Positionalities: An Argument for Contextual Subjectivity in the Archives (& Public History)

Finding aids can act as the means through which we familiarize ourselves with an archive and/or orient ourselves within an archival space. The Society of American Archivists Glossary describes a finding aid as “a single document that places materials in context by consolidating information about the collection.” But what does it really mean to “contextualize” materials?

Leora Farber’s article, “Archival Addresses: Photographies, Practices, Positionalities,” employs a sociological concept (of which I’m particularly fond), in order to examine the role of archivists in shaping their collections and making them “suitable” for public consumption: “Positionality is situated in relation to the construction of the identities and subjectivities of practitioners, those subjectivities present within the archive itself, and ways in which these subject positions are activated” (2). Locating the relationships between the positionalities of archivists and archive users, as well as the archives’, archivists’, and archive users’ “historical, political, geographic, social and cultural” contexts, allows us to determine and outline appropriate “processes of exchange” (2).

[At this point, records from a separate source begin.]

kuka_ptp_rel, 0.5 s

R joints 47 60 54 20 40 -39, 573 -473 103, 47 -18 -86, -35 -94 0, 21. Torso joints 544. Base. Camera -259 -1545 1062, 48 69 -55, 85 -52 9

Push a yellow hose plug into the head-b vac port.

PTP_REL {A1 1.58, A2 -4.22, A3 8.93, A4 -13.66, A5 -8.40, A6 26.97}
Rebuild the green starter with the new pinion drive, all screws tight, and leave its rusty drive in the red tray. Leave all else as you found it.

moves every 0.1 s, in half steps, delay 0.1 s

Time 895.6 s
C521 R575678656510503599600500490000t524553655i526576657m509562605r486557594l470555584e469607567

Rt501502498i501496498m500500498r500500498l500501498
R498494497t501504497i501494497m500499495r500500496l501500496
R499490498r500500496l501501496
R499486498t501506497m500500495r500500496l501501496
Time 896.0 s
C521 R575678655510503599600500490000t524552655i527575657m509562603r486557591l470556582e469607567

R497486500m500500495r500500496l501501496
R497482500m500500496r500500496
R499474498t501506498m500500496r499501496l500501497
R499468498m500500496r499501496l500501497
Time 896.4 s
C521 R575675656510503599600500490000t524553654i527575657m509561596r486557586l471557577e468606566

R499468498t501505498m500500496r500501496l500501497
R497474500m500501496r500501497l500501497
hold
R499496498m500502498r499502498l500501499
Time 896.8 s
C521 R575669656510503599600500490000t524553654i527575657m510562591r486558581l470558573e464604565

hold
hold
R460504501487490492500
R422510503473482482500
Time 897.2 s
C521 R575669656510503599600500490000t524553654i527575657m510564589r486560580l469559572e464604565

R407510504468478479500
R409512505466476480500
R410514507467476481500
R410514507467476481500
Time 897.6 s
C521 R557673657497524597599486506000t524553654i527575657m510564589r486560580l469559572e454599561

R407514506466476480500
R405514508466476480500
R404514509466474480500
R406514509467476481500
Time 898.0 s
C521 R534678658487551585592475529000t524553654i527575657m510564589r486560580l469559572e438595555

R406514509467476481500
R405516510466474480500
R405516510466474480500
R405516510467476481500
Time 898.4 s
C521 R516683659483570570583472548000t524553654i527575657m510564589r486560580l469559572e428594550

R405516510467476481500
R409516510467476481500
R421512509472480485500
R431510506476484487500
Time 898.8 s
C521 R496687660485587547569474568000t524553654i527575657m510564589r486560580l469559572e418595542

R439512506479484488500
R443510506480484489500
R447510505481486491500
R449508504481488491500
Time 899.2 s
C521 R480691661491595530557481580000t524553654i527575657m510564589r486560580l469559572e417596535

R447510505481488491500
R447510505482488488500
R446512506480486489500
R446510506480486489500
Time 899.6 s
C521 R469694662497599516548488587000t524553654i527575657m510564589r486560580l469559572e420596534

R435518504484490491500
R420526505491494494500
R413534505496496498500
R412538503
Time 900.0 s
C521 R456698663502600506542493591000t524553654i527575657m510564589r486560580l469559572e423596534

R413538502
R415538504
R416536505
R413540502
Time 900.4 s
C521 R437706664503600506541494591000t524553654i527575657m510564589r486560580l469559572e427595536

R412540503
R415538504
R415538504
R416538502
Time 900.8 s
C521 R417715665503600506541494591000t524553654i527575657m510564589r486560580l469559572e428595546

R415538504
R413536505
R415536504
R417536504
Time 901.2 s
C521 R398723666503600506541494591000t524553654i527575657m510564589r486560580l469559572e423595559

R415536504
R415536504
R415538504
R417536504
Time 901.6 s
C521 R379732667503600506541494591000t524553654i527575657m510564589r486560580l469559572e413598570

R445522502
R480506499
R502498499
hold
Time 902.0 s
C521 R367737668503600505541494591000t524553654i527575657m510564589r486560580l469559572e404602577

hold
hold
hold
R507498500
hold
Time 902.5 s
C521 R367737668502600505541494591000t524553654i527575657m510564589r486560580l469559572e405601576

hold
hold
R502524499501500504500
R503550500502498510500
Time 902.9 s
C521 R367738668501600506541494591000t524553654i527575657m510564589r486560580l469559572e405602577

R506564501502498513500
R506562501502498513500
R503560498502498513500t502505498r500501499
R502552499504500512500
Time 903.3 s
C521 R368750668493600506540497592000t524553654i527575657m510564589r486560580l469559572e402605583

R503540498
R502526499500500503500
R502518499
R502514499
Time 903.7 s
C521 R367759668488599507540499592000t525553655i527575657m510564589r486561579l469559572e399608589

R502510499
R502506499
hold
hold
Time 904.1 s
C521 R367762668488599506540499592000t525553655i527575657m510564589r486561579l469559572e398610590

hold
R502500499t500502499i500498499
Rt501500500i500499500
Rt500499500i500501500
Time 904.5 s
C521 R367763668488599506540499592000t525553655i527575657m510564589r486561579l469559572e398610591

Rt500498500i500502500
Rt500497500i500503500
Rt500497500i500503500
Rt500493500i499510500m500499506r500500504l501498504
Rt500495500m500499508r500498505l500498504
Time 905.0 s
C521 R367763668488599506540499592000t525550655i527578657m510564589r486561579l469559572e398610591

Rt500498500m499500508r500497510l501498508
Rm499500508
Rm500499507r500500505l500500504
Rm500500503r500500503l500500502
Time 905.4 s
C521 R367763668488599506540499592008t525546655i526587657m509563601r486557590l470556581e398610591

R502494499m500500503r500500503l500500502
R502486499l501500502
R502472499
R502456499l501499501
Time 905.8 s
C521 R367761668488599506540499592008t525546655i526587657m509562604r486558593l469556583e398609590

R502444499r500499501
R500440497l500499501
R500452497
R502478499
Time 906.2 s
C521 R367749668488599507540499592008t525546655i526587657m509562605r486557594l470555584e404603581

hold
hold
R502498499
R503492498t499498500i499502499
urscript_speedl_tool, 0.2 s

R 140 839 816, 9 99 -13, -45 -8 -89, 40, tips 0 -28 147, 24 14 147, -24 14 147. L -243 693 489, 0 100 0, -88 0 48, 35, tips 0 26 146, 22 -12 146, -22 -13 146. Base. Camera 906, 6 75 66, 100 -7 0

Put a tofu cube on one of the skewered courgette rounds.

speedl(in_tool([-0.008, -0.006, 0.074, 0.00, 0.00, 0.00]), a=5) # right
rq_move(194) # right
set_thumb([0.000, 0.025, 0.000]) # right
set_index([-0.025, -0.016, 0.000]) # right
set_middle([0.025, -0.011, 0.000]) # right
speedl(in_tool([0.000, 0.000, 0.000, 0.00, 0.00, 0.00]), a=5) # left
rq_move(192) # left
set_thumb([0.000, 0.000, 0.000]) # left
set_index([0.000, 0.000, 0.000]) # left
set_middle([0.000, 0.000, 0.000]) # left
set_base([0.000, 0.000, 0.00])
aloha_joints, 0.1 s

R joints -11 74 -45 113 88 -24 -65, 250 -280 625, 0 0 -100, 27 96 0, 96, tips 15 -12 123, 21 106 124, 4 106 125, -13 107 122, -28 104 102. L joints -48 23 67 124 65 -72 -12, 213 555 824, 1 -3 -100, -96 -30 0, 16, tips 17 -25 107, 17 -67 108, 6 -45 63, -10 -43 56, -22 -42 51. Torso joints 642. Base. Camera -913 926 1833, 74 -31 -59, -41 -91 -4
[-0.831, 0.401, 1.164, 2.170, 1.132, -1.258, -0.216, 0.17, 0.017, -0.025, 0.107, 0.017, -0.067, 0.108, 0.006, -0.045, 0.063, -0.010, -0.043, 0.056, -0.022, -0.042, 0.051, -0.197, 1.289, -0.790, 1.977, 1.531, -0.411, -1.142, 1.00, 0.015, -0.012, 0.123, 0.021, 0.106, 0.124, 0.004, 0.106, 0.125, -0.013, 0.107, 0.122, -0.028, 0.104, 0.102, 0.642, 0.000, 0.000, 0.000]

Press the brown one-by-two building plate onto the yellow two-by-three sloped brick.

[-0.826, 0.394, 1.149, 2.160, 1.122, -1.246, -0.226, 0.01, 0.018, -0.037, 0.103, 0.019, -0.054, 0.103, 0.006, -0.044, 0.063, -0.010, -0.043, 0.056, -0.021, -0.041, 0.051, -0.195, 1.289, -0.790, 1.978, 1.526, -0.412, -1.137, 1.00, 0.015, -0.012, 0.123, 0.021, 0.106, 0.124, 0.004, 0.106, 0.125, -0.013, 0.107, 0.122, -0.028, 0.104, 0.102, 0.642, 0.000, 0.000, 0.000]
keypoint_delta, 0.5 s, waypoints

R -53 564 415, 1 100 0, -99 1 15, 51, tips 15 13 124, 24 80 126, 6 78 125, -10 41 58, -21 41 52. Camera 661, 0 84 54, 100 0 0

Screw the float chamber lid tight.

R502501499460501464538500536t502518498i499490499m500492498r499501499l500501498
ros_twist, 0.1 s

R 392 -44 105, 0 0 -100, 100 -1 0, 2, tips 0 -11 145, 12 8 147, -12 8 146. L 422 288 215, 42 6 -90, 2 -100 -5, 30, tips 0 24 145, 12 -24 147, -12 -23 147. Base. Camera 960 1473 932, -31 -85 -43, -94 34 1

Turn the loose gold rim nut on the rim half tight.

Similarly, in her article “In Secret Kept, in Silence Sealed: Privacy in the Papers of Authors and Celebrities,” Sara Hodson argues that “archivists should become as knowledgeable as possible about the moral and social milieu of the individuals represented in [a] collection” (200). While Hodson is discussing the moral quandaries presented by personal papers, I believe her argument can be replicated and expanded upon for the purpose of dealing with communal or subcultural archives (and public history). What happens when archives and other institutions are run by the very same (or similar) people whose histories are being preserved, maintained, and shared within them – belying the idea of having to “educate” or radically “re-position” oneself in order to accommodate the experiences of the Other? Archival practice can become not just an act of communal/subcultural self-sufficiency, but self-love, and an assertion of agency.